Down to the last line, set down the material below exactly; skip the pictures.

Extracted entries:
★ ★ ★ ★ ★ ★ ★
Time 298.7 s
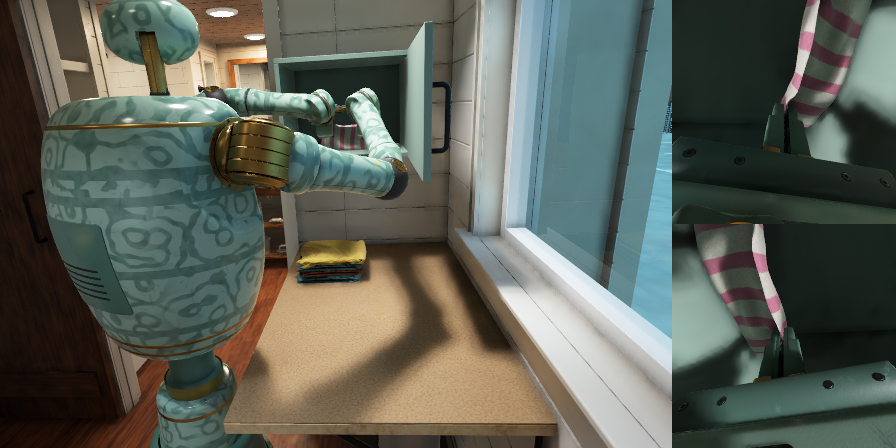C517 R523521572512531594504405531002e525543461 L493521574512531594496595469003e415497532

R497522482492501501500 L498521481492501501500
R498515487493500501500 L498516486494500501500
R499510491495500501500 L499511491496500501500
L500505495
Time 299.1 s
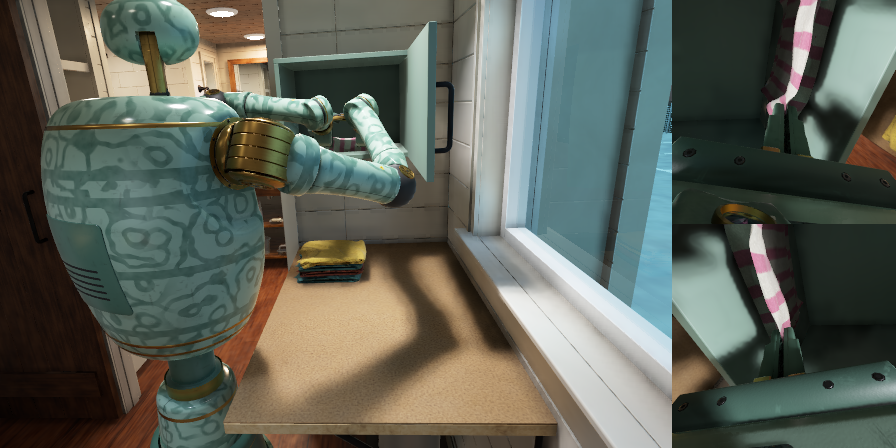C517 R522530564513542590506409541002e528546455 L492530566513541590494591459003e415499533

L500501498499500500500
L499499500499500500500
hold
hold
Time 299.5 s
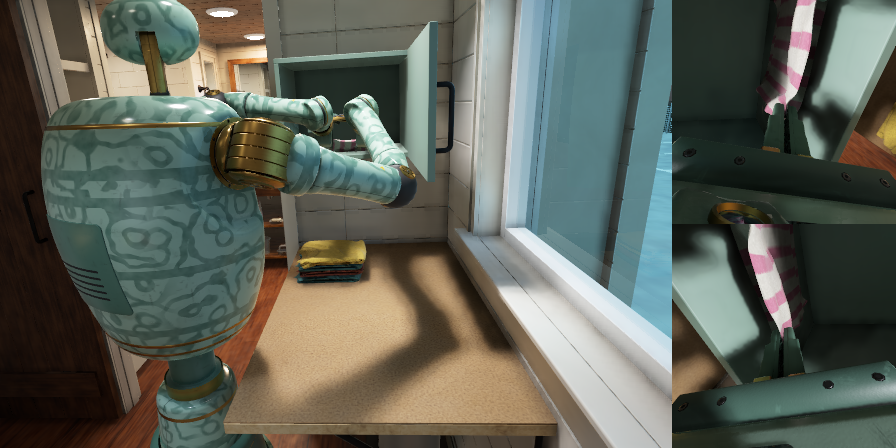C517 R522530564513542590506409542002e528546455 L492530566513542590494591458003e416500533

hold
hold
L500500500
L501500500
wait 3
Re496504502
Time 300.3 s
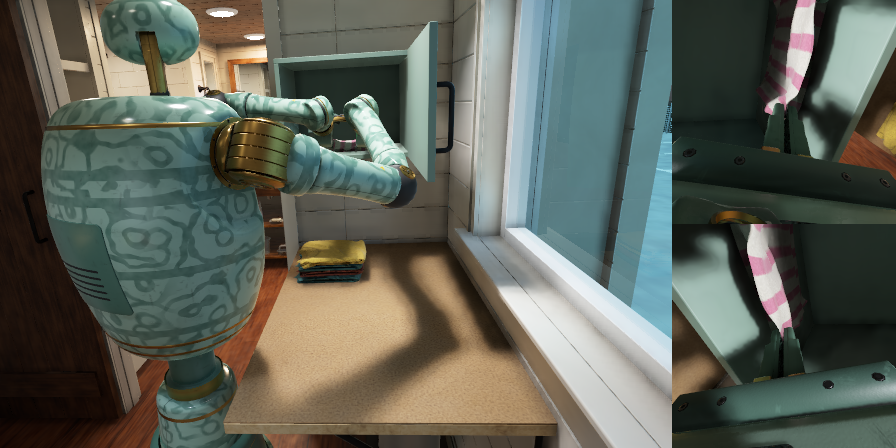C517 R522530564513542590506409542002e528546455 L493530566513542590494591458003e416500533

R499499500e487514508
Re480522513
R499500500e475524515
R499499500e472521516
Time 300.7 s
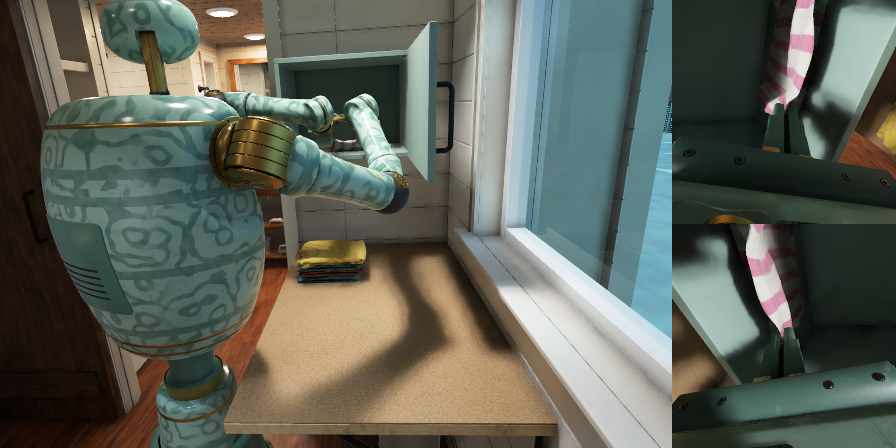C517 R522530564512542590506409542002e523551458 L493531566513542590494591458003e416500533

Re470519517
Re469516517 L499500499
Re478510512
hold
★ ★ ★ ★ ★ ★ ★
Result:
Time 298.7 s
C517 R523521572512531594504405531002e525543461 L493521574512531594496595469003e415497532

R497522482492501501500 L498521481492501501500
R498515487493500501500 L498516486494500501500
R499510491495500501500 L499511491496500501500
L500505495
Time 299.1 s
C517 R522530564513542590506409541002e528546455 L492530566513541590494591459003e415499533

L500501498499500500500
L499499500499500500500
hold
hold
Time 299.5 s
C517 R522530564513542590506409542002e528546455 L492530566513542590494591458003e416500533

hold
hold
L500500500
L501500500
wait 3
Re496504502
Time 300.3 s
C517 R522530564513542590506409542002e528546455 L493530566513542590494591458003e416500533

R499499500e487514508
Re480522513
R499500500e475524515
R499499500e472521516
Time 300.7 s
C517 R522530564512542590506409542002e523551458 L493531566513542590494591458003e416500533

Re470519517
Re469516517 L499500499
Re478510512
hold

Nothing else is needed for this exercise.